Quand le célèbre groupe Wagner, composé de mercenaires russes, a annoncé son retrait du Mali au début de l’année, il a clamé sur les réseaux sociaux que sa « mission était accomplie ».

Cependant, après trois ans et demi d’opérations de contre-terrorisme et de contre-insurrection, l’impact de ce groupe s’est avéré désastreux. Le Mali, pays du Sahel, demeure en effet perçu comme l’épicentre mondial du terrorisme.

« Malgré sa réputation de force redoutable et ses rares proclamations de victoires publiques au Mali, la stratégie du groupe Wagner a été marquée par une série d’échecs », révèle un rapport du 27 août de l’organisme d’investigation The Sentry.

Le Kremlin a depuis remplacé Wagner par sa propre entité paramilitaire, l’Africa Corps, sous le contrôle direct du ministère de la Défense. Selon un rapport du 29 juillet du Timbuktu Institute, jusqu’à 80 % des membres de l’Africa Corps sont d’anciens mercenaires de Wagner.

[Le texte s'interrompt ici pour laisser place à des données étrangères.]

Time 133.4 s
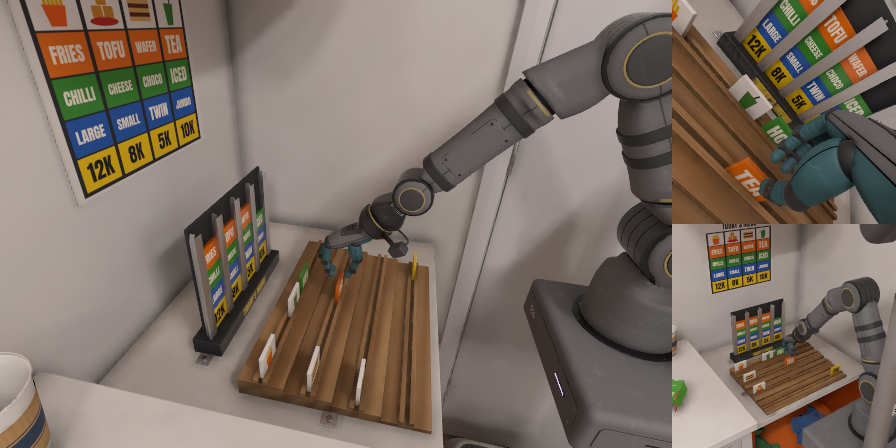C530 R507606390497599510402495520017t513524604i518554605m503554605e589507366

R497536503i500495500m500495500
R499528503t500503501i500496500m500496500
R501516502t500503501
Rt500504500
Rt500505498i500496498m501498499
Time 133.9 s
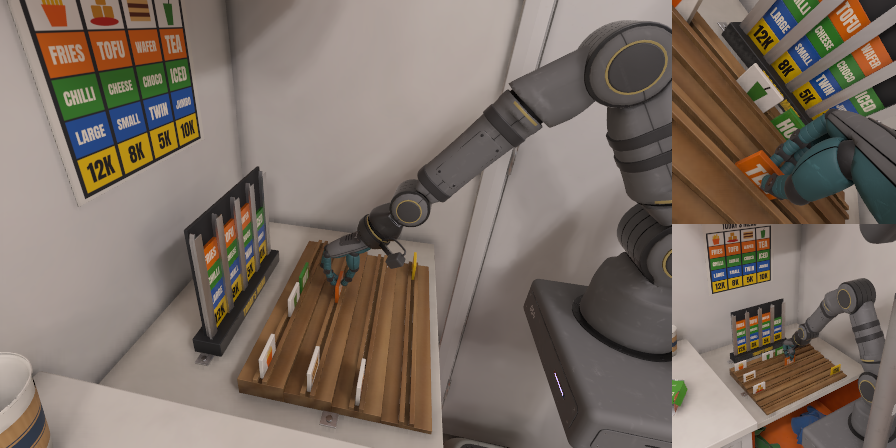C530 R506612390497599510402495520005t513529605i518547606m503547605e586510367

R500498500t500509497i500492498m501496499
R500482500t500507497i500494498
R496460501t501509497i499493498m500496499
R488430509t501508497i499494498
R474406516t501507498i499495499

« L’Africa Corps hérite du lourd passif de Wagner en matière de violations des droits humains, incluant des exécutions extrajudiciaires et des actes de torture, d’après le rapport. Ces exactions, souvent commises en toute impunité, engendrent un profond ressentiment au sein de certaines communautés et favorisent le recrutement djihadiste, qui exploite ces griefs. »

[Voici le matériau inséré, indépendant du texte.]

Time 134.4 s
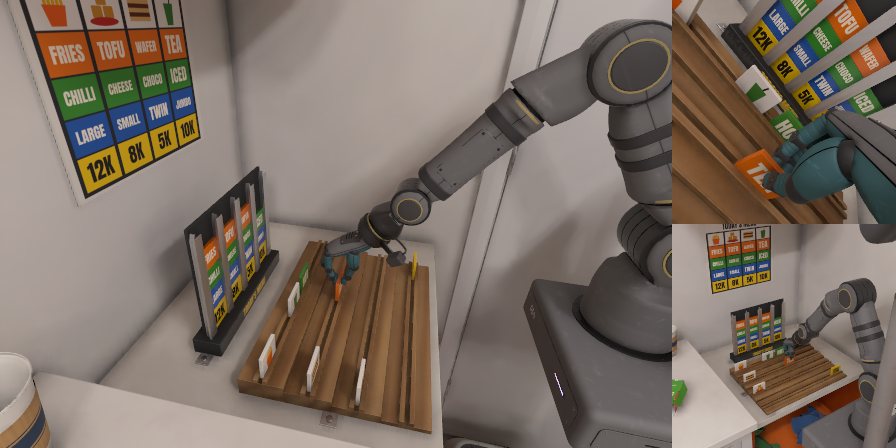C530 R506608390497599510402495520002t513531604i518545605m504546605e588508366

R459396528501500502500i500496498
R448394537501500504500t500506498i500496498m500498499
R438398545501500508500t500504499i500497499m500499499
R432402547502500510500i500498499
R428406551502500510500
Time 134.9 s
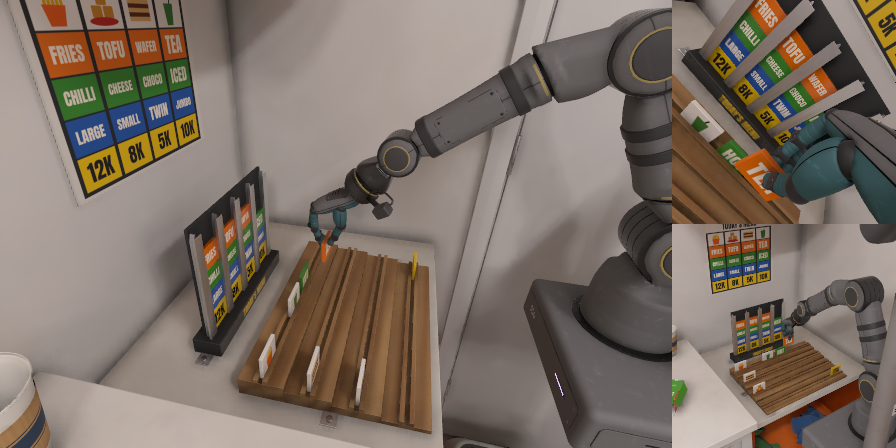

À travers des entretiens avec des militaires maliens, des agents de renseignement et des responsables des ministères des Finances et des Mines, The Sentry rapporte que les soldats maliens éprouvent une vive aversion pour les Russes. Ils dénoncent le non-respect de la chaîne de commandement et de contrôle par les combattants de Wagner, attribuant aux Russes les lacunes sécuritaires et les erreurs opérationnelles ayant entraîné des pertes humaines et matérielles.

Les méthodes brutales des mercenaires et leur approche incohérente en matière de lutte contre le terrorisme ne leur permettent pas non plus de gagner la confiance du peuple malien.

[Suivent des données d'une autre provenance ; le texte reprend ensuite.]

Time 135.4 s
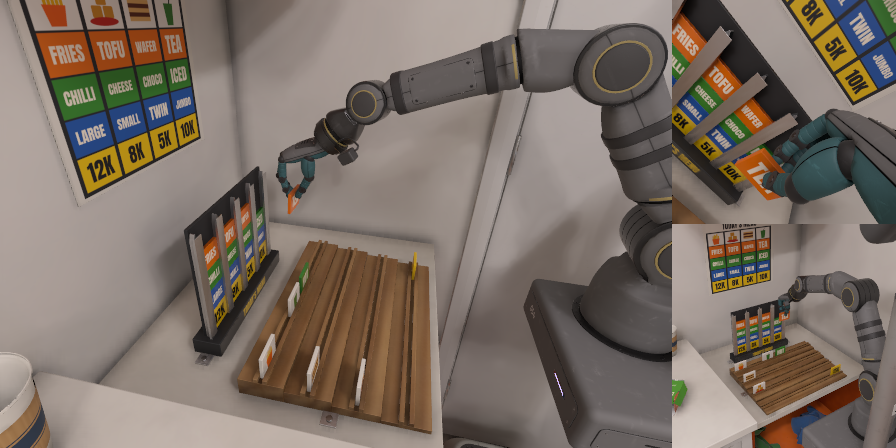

« Depuis l’arrivée de Wagner au Mali, on observe une augmentation significative des attaques et des victimes civiles, souvent imputables aux forces de sécurité maliennes et à leurs milices alliées. De fait, le groupe Wagner applique des tactiques qui ciblent les civils sans distinction. »

Des accusations de violences sexuelles et d’exécutions de masse pèsent également sur les combattants de Wagner, comme en témoigne le massacre de Moura en 2022, où plus de 500 civils ont été tués, dont au moins 300 hommes exécutés.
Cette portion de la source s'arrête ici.